The surveillance of C. imicola is of great significance for the prevention and control of African horse sickness because AHSV was transmitted to domestic and wild populations through C. imicola biting. In domestic populations, the horses of AHSV infection have obvious clinical signs, a short period of viremia, and high mortality (Robin, 2019; Wilson et al., 2009). In wild populations, zebra played a crucial role in the persistence of AHSV in Africa and was considered the natural virus reservoir (Mellor & Hamblin, 2004). Zebra rarely showed clinical signs, but the period of viremia can extend approximately 40 days (Barnard et al., 1994). In 2020, African horse sickness was reported in Southeast Asia, and vaccination was the most effective way to control African horse sickness. Before the vaccine development, the priority measures were to prevent vector-host interaction. Stabling of horses overnight can protect horses from African horse sickness because C. imicola and Culicoides bolitinos were less reluctant to enter enclosed space (Wilson et al., 2009). Stabling was also a practical way as part of quarantine measures related to the intercontinental transport of horses (Page et al., 2015). Therefore, multiple integrated measures (such as staling of horses, clearance of larval habitat, insecticides, etc.) may have a greater impact on AHSV transmission (Carpenter et al., 2017).
This study still has a limitation, for most of C. imicola occurrence data were obtained from the published literature, which might suffer from underreporting. However, the results could be related to differences in reporting rather than the true ecological habits of Culicoides. In the future, it will be interesting to model the impact of the geographical expansion of Culicoides on disease distribution.
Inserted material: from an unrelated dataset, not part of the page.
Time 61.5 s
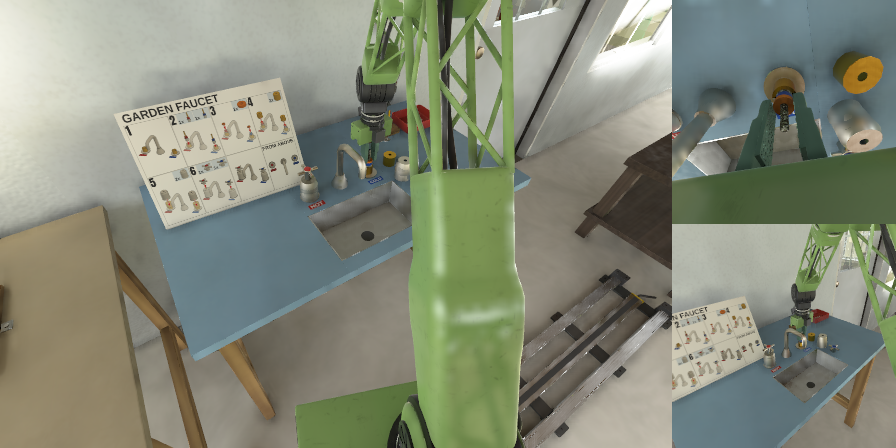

Simultaneously, it is of great significance if the prediction model includes Culicoides survivability under high temperatures.
Conclusions
Based on C. imicola occurrence records and bioclimatic variables, the current and future suitable habitat of C. imicola all over the world was modeled using MaxEnt model. Three bioclimatic variables were revealed to have important effects on C. imicola distribution. In the 21st century, the habitat suitability of C. imicola may be different with climate change. The prediction of this study is of strategic significance for vector surveillance and the prevention of vector-borne diseases.